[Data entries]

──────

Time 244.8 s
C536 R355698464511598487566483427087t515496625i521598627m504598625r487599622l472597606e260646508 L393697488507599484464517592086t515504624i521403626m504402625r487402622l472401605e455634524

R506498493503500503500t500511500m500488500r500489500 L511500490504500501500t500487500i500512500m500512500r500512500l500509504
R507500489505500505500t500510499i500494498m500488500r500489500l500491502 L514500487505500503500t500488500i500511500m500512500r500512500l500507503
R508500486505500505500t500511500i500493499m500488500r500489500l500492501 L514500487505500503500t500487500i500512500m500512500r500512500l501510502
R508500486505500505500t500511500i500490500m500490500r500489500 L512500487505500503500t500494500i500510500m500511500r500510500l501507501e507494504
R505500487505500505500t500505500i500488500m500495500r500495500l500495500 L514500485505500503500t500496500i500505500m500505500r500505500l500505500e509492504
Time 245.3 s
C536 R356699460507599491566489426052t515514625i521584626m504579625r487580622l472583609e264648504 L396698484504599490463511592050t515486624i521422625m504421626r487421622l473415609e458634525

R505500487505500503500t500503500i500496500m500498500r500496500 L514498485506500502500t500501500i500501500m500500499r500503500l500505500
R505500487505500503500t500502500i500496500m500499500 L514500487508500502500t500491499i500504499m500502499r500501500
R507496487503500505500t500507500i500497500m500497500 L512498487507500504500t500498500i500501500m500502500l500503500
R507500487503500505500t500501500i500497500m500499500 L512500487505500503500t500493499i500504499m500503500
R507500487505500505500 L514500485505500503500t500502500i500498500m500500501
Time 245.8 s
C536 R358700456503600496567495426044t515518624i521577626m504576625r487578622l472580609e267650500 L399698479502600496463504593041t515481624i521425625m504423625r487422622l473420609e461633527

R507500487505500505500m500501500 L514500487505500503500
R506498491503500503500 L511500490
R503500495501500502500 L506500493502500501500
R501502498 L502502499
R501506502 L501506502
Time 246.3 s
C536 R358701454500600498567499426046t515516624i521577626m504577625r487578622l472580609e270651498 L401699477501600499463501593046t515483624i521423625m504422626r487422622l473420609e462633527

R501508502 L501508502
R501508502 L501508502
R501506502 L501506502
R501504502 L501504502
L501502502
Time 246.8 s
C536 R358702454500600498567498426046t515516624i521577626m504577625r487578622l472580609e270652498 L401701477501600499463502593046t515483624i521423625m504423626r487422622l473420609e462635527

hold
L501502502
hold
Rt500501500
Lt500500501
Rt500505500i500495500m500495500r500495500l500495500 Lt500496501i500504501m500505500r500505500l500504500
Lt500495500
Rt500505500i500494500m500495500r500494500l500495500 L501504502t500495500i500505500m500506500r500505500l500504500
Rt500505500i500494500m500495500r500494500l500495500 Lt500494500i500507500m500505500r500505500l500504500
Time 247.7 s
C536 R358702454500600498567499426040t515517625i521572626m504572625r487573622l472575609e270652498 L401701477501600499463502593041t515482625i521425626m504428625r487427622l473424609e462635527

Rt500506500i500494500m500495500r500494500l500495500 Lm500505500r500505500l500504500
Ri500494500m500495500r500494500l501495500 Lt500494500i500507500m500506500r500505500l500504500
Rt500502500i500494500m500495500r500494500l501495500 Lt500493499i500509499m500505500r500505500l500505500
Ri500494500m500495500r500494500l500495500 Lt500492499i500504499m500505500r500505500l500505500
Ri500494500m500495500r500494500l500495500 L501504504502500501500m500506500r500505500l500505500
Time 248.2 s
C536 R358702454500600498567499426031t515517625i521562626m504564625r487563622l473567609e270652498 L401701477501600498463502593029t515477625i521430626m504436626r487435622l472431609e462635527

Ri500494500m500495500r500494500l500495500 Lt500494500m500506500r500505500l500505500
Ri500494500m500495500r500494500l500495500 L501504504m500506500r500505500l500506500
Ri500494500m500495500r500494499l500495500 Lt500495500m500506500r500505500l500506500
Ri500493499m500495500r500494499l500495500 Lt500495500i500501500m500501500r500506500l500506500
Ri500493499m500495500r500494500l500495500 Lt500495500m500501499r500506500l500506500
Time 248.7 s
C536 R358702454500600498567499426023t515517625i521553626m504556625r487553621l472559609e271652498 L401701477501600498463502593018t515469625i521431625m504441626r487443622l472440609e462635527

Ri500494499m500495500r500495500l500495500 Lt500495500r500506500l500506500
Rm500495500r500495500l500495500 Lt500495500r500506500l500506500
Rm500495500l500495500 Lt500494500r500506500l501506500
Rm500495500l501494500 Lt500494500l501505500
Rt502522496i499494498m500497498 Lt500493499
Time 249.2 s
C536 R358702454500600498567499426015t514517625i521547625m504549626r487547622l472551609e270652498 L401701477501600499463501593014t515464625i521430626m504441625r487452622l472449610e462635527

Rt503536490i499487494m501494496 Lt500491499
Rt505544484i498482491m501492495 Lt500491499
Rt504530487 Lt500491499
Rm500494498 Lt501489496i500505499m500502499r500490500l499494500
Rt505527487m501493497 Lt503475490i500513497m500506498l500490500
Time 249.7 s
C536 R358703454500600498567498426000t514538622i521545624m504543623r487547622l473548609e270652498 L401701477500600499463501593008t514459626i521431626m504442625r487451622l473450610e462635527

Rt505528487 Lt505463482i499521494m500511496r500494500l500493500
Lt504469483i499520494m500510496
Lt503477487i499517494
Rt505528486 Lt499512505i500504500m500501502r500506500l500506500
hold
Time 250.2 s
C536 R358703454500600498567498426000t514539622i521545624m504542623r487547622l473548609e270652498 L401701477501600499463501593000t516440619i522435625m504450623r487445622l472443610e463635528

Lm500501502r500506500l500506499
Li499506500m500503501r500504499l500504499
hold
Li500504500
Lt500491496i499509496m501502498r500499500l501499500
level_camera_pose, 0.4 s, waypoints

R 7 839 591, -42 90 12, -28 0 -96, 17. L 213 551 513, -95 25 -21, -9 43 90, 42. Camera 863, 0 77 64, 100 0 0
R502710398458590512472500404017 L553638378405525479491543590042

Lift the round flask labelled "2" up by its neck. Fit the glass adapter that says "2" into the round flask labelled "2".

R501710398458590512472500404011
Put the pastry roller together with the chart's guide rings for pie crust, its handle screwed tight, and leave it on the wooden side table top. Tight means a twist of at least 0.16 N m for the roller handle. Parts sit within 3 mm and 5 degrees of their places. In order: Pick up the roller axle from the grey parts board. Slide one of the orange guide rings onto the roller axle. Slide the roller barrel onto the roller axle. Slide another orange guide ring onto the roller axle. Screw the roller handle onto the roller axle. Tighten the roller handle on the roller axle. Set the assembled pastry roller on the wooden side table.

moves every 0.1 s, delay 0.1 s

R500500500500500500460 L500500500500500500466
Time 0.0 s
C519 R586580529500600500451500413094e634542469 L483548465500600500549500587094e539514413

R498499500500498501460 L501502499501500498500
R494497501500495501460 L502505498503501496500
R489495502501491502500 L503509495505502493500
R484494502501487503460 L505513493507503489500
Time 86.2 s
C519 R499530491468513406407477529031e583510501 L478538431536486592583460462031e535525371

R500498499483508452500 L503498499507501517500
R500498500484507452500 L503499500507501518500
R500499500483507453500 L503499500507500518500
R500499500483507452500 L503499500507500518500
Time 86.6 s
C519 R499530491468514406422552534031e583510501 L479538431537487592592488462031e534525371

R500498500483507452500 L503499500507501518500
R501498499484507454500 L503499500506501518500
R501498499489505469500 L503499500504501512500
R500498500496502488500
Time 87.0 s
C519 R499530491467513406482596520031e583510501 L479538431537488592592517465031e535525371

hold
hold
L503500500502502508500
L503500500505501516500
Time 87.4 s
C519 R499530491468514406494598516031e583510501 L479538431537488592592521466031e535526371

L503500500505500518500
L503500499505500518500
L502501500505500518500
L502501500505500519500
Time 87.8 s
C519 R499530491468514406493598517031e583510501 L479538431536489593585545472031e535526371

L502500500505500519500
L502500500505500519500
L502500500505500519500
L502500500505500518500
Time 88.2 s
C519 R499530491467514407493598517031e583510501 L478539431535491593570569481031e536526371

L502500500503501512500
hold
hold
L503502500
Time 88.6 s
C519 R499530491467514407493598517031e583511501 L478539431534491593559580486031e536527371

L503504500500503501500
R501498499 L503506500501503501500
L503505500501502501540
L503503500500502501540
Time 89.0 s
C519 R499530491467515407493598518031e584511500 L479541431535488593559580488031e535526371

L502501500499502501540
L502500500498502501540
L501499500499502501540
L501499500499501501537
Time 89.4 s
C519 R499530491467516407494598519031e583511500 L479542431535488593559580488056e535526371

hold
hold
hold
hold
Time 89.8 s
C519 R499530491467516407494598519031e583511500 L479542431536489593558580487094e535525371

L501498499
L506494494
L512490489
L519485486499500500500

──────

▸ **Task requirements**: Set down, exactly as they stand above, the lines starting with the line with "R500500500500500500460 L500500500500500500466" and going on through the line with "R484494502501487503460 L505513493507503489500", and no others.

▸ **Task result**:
R500500500500500500460 L500500500500500500466
Time 0.0 s
C519 R586580529500600500451500413094e634542469 L483548465500600500549500587094e539514413

R498499500500498501460 L501502499501500498500
R494497501500495501460 L502505498503501496500
R489495502501491502500 L503509495505502493500
R484494502501487503460 L505513493507503489500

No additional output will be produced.